Science

Burma's new species showcased by World Wildlife Fund

A dragon fish with intricate, maze-like markings on every scale, a frog with rough, chocolate-coloured skin and a ginger plant are among more than two dozen plant and animal species found in Burma, also known as Myanmar, since it emerged from a half-century of military rule and isolation.

New report Mysterious Mekong highlights 367 new species in Southeast Asia

A dragon fish with intricate, maze-like markings on every scale, a frog with rough, chocolate-coloured skin and a ginger plant are among more than two dozen flora and fauna species found in Myanmar since it emerged from a half-century of military rule and isolation.

The World Wildlife Fund said Thursday the discoveries by global scientists in the last two years highlight the need to invest in conservation as the biologically diverse nation of 60 million revs up its economic engines and opens up to foreign investment.

Already, it is starting to succumb to many of the pressures felt by neighbours in Southeast Asia, from deforestation and illegal wildlife trade to mining and the development of hydropower.

The 26 plants and animals newly identified in Myanmar include a species of dragon fish, which are hugely popular in the Asian aquatic world. The so-called "scribbled arowana," is creating a buzz on the aquarium fish blogosphere because of its unheard-of complex, maze-like markings on every individual scale.

Previously unidentified by scientists, a ginger plant collected from a single region in the cloud forests of the western state of Rakhine had been hiding in plain sight at local markets, WWF said. And a chocolate-spotted frog, a member of the Amolops family, was discovered in a mountain range that stretches along Myanmar's western border and India.

Many species left to be discovered

Win Myo Thu, co-founder of the local environmental group EcoDev, believes scientists have only scraped the surface of what is yet to be discovered in his country.

In part because Myanmar was cut off from the rest of the world for such a long time, limiting the ability to carry out a proper inventory, "there is a huge, huge knowledge gap," he said. "The more research that is done, the more species we are going to find."

He too worries about the impact economic development will have on the country's "biotreasures."

"Unfortunately, no one is paying attention to protecting biodiversity," he said. "They say OK, we will do this or that, but on ground it's an entirely different story."

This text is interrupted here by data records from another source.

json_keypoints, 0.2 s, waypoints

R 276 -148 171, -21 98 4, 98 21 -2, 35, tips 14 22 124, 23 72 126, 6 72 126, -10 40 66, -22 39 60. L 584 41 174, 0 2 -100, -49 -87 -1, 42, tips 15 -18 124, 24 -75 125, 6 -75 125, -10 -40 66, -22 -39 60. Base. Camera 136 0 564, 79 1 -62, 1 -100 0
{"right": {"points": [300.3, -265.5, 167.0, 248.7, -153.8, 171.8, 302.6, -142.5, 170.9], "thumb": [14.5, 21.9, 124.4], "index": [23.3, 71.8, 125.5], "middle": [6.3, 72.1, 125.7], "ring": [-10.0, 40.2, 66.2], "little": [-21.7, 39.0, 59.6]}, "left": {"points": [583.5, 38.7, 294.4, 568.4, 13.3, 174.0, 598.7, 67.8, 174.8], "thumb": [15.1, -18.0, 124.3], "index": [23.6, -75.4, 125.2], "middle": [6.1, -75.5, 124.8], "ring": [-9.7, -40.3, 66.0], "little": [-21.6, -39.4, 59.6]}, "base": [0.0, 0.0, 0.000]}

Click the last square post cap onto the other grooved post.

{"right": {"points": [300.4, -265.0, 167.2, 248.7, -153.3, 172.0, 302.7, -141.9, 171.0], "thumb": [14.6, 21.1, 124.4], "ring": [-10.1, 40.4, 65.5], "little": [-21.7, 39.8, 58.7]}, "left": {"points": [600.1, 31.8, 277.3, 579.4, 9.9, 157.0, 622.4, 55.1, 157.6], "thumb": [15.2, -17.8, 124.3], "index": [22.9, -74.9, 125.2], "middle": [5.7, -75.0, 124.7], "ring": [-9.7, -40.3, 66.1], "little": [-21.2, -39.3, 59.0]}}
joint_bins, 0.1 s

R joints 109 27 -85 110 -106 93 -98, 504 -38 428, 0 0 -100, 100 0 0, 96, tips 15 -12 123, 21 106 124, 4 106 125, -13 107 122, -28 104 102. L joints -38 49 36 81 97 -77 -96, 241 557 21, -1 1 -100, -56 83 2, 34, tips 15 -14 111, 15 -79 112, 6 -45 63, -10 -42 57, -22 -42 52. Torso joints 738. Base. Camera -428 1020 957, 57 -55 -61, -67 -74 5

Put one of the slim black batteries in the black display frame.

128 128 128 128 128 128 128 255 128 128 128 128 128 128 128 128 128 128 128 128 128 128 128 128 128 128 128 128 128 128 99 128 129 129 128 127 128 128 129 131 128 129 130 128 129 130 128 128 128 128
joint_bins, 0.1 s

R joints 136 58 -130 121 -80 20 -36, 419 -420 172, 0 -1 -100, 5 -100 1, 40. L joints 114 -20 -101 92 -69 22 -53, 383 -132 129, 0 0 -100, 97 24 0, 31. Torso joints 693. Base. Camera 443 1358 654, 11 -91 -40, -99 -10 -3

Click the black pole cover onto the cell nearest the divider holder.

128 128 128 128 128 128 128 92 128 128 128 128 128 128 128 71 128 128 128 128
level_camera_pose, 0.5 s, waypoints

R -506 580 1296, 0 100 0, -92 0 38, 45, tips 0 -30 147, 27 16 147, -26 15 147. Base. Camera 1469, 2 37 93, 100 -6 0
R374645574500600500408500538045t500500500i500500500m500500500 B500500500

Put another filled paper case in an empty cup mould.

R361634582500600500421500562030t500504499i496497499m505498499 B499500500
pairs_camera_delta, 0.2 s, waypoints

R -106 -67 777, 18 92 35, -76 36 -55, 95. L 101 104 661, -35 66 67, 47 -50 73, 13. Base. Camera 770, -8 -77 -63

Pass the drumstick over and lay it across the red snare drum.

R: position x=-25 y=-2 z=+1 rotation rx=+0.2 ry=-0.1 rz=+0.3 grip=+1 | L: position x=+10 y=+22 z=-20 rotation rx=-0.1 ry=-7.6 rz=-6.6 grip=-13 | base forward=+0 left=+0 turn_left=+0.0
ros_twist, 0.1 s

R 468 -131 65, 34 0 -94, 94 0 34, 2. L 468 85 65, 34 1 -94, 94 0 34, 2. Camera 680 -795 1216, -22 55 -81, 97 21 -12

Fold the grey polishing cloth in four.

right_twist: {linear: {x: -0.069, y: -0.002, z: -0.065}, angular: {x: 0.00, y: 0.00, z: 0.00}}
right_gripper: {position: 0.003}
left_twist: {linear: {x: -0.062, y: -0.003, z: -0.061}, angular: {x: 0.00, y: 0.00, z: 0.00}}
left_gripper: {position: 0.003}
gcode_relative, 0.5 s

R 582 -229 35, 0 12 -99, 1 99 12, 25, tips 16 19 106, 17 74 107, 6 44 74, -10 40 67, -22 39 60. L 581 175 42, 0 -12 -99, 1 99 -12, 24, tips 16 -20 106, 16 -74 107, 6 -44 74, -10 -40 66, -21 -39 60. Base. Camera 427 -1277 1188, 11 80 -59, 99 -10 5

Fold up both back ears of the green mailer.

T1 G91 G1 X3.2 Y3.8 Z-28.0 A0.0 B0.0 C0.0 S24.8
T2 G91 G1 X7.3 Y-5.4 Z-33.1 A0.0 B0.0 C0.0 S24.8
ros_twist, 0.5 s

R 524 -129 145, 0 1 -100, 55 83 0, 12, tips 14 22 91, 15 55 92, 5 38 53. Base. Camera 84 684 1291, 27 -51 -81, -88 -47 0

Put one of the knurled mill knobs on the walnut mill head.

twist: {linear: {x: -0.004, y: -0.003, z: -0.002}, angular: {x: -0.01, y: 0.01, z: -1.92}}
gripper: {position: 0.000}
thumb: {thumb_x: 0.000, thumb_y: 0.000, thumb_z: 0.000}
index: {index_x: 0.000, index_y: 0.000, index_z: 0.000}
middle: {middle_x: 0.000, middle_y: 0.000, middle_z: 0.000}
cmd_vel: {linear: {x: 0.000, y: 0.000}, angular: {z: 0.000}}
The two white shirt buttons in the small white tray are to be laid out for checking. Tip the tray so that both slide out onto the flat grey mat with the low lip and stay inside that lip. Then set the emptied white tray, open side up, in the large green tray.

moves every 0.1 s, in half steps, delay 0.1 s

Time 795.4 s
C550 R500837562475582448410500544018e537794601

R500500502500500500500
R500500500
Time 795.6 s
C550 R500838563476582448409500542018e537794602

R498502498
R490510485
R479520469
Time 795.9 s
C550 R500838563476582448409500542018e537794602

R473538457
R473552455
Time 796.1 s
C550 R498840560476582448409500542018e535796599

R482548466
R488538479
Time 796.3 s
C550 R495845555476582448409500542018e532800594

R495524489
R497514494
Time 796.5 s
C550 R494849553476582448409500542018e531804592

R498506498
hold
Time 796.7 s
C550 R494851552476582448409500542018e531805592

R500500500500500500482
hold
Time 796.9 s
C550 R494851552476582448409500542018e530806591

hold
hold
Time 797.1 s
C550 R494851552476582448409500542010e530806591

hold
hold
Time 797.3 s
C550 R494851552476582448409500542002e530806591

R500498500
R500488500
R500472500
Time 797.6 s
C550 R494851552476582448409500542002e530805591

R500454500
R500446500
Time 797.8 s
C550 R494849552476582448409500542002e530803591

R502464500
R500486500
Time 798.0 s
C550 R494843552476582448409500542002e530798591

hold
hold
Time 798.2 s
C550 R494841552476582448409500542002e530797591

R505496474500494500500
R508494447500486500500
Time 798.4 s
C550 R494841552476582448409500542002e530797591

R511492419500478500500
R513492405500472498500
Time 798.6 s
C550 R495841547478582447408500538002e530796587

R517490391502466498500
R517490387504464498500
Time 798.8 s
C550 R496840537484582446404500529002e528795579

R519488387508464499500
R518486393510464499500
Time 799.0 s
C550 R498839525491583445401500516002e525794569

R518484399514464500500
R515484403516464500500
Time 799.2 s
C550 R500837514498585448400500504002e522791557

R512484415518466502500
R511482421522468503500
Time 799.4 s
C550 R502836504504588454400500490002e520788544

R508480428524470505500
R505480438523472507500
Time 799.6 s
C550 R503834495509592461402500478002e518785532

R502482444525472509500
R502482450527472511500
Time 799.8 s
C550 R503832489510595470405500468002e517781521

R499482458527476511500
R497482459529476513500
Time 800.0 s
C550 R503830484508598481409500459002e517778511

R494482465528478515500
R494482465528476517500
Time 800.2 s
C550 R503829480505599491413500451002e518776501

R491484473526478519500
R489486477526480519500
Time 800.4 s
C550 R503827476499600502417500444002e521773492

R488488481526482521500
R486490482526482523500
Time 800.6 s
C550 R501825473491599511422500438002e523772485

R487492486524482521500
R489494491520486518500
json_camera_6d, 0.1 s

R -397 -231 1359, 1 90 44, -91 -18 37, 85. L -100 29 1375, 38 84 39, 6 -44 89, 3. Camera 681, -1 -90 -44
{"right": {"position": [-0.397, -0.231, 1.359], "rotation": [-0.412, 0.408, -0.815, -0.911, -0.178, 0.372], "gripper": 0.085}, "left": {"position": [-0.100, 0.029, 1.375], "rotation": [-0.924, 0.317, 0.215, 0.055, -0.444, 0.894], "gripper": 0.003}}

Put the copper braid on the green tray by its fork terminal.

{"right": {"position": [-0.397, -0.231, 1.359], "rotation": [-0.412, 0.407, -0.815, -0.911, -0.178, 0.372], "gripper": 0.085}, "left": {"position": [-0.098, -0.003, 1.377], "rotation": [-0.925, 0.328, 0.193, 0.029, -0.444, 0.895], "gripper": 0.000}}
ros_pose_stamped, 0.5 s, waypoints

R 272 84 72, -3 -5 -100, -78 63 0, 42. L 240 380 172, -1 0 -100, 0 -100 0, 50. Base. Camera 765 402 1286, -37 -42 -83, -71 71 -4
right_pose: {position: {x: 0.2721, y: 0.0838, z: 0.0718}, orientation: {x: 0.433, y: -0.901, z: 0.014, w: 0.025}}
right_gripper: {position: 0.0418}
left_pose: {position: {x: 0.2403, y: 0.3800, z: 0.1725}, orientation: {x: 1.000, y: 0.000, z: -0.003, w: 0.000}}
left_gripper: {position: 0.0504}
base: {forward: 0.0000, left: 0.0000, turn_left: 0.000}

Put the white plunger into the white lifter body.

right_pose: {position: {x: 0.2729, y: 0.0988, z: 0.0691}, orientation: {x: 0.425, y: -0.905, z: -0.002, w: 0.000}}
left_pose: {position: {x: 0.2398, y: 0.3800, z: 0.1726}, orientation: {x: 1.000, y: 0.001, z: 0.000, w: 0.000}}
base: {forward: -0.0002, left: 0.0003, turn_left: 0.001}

Many of the national parks are protected, but only on paper.

The WWF said some of the more remarkable and charismatic discoveries made in other parts of the Mekong Delta region of Southeast Asia from 2012 to 2013 — which also includes includes Cambodia, Laos, Thailand, Vietnam and Yunnan province and Guangxi Zhuang Autonomous Region in southern China — included:

  • The Cambodian tailorbird — a small, dark warbler with an orange-red tuft on its head discovered, surprisingly, in that country's capital, Phnom Penh, during spot checks for the avian flu.
  • A giant flying squirrel, its fur red and white, spotted initially by scientists at a bush meat market in Laos. In the same country, they found aspecies of huntsman spider, the first of its kind in the world without any eyes, something scientists say is attributable to living permanently without daylight.
  • In Vietnam, a tiny, almost transparent fish that mates head-to head, its sex organs just behind its mouth. Scientists also found the Helen's flying frog, just 100 kilometres (60 miles) from Ho Chi Minh City, which glides between treetops using its large, webbed hands and feet.